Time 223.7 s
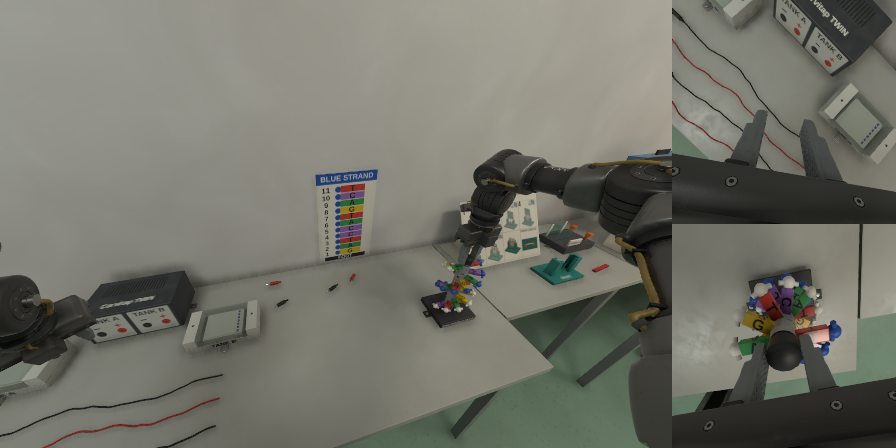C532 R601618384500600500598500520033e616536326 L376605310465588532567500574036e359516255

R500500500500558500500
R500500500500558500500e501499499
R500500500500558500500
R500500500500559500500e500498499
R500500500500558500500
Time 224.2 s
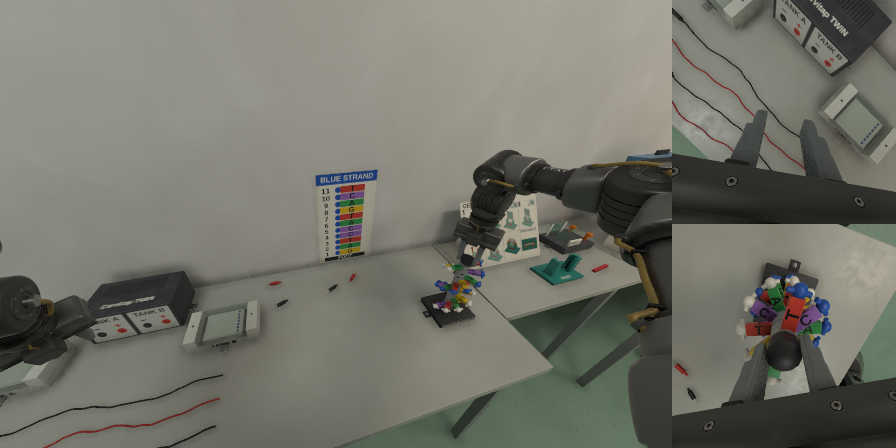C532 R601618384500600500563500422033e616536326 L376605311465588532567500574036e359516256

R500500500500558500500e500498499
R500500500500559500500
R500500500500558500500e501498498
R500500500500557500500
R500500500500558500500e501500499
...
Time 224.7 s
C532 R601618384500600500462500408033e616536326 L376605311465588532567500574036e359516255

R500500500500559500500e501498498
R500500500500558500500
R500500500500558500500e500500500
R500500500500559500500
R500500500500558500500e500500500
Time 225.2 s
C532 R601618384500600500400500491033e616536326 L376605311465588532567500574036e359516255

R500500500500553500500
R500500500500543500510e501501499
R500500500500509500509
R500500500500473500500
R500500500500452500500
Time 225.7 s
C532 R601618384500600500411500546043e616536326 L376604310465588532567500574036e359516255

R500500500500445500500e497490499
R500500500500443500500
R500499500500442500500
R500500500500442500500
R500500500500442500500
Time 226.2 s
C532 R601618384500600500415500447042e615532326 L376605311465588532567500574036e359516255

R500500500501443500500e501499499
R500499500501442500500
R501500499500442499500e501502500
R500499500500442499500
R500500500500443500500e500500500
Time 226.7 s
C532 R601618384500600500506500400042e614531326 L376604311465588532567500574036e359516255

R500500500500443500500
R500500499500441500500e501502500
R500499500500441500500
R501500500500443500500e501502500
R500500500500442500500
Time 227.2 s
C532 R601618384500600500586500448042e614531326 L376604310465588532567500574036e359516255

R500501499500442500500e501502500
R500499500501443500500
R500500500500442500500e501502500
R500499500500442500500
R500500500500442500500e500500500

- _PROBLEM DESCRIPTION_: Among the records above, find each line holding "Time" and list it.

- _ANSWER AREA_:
Time 223.7 s
Time 224.2 s
Time 224.7 s
Time 225.2 s
Time 225.7 s
Time 226.2 s
Time 226.7 s
Time 227.2 s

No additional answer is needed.